听到“退回去”三个字,冯春花身子猛地一抖,那是一种发自骨子里的恐惧。
她猛地磕了个头,额头撞得砰砰响:“大娘子明鉴!俺身家清白,绝没有干过坏事!俺……俺是被骗了啊!”
徐竹筱有些不忍,想去扶,却被苏棠一个眼神制止了。
有些规矩,得立。
冯春花抬起头,眼泪已经在脏兮兮的脸上冲出了两道沟壑。
“俺男人……前年得病死了。

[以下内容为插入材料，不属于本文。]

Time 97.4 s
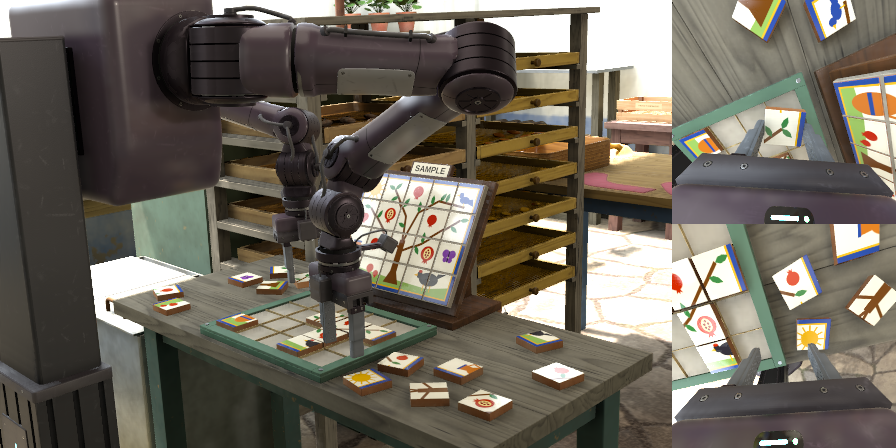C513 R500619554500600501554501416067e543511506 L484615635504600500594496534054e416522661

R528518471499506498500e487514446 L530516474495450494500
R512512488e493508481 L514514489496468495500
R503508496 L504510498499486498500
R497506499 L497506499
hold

”
她抽噎着,断断续续地讲起了过往。
原来也是个苦命人。
在乡下,没了男人的女人,就像是没了壳的蜗牛,谁都能上来踩一脚。
“族里那帮吃绝户的……说俺克夫,要把俺卖给邻村的瘸子换彩礼,好给族长的孙子娶媳妇……”冯春花死死咬着嘴唇,几乎要咬出血来,“那瘸子是个打老婆的,前头两个老婆都是被活活打死的,俺怕啊……”
她趁着夜色跑了出来。
身上只有几个铜板,一双脚跑得稀烂。
本以为逃出生天,谁知人心比鬼还可怕。
“俺在路上遇到了个好心的妹子,她说带俺去汴京找活干,俺信了……”冯春花哭得肩膀耸动,“谁知道……谁知道一进城,她就把俺领到了那地方,拿了人家的银子就跑了……”
徐竹筱听得心里发堵。
吃绝户、被拐卖,每一步都是把人往死路上逼。
苏棠脸上的表情没什么变化,只是捏着茶盏的手指微微收紧了些。
她见过不少世面,这种事儿听得多了,心也就硬了。
可硬归硬,道理还在。
“起来吧。”苏棠放下茶盏,声音依旧清冷,却没刚才那么凌厉了。
冯春花还在那磕头:“大娘子,您别退俺回去,俺什么活都能干!俺有把子力气,能挑水,能劈柴,俺吃的少,一天……不,两天给个馒头就行!”
她是真的怕了。
若是被退回牙行,那种没人买的“滞销货”,下场往往是被卖到那些见不得人的勾栏院去,那才是真的生不如死。
“让你起来就起来,哪那么多废话。”苏棠皱了皱眉。
冯春花这才战战兢兢地爬起来,依旧弓着腰,像只受惊的鹌鹑。
苏棠站起身,走到她面前。
虽然个头还没冯春花高,但那气场却是压得死死的。
“听好了。”
苏棠的声音不大,却字字清晰,砸在院子里。
“我把你买回来,花了五十贯。这钱不是大风刮来的,是我们全家起早贪黑一个个铜板攒出来的。”
冯春花连连点头,大气不敢出。
“所以,你得把这钱给我挣回来。”苏棠话锋一转,“铺子里的活计重,洗碗、切菜、打扫、跑腿,样样都得干。做得好,有饭吃;做得不好,我也不会打你骂你,直接发卖了事。”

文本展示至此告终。